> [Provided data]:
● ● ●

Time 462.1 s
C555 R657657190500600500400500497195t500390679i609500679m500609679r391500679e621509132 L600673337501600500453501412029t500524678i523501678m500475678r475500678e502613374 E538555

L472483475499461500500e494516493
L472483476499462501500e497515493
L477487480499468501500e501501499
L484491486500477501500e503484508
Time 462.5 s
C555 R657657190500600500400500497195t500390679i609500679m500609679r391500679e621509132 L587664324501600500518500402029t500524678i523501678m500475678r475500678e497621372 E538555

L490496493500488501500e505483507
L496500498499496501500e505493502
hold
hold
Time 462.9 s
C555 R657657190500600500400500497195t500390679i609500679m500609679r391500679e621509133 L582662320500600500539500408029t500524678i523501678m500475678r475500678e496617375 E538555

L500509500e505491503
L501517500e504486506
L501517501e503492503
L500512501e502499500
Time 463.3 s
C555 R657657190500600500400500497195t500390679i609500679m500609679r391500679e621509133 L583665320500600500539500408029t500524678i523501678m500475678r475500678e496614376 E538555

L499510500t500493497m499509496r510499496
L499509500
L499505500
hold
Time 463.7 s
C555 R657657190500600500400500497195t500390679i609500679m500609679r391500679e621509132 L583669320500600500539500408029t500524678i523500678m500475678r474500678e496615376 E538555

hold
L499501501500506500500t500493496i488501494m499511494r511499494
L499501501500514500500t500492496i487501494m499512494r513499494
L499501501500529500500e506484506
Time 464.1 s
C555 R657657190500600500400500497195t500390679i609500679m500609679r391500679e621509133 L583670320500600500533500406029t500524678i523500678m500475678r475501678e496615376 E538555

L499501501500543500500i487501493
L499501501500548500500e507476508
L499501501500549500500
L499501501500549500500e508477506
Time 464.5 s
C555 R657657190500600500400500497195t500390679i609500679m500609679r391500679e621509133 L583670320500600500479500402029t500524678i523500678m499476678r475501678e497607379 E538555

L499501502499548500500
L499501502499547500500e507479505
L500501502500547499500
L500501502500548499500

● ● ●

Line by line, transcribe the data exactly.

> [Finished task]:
Time 462.1 s
C555 R657657190500600500400500497195t500390679i609500679m500609679r391500679e621509132 L600673337501600500453501412029t500524678i523501678m500475678r475500678e502613374 E538555

L472483475499461500500e494516493
L472483476499462501500e497515493
L477487480499468501500e501501499
L484491486500477501500e503484508
Time 462.5 s
C555 R657657190500600500400500497195t500390679i609500679m500609679r391500679e621509132 L587664324501600500518500402029t500524678i523501678m500475678r475500678e497621372 E538555

L490496493500488501500e505483507
L496500498499496501500e505493502
hold
hold
Time 462.9 s
C555 R657657190500600500400500497195t500390679i609500679m500609679r391500679e621509133 L582662320500600500539500408029t500524678i523501678m500475678r475500678e496617375 E538555

L500509500e505491503
L501517500e504486506
L501517501e503492503
L500512501e502499500
Time 463.3 s
C555 R657657190500600500400500497195t500390679i609500679m500609679r391500679e621509133 L583665320500600500539500408029t500524678i523501678m500475678r475500678e496614376 E538555

L499510500t500493497m499509496r510499496
L499509500
L499505500
hold
Time 463.7 s
C555 R657657190500600500400500497195t500390679i609500679m500609679r391500679e621509132 L583669320500600500539500408029t500524678i523500678m500475678r474500678e496615376 E538555

hold
L499501501500506500500t500493496i488501494m499511494r511499494
L499501501500514500500t500492496i487501494m499512494r513499494
L499501501500529500500e506484506
Time 464.1 s
C555 R657657190500600500400500497195t500390679i609500679m500609679r391500679e621509133 L583670320500600500533500406029t500524678i523500678m500475678r475501678e496615376 E538555

L499501501500543500500i487501493
L499501501500548500500e507476508
L499501501500549500500
L499501501500549500500e508477506
Time 464.5 s
C555 R657657190500600500400500497195t500390679i609500679m500609679r391500679e621509133 L583670320500600500479500402029t500524678i523500678m499476678r475501678e497607379 E538555

L499501502499548500500
L499501502499547500500e507479505
L500501502500547499500
L500501502500548499500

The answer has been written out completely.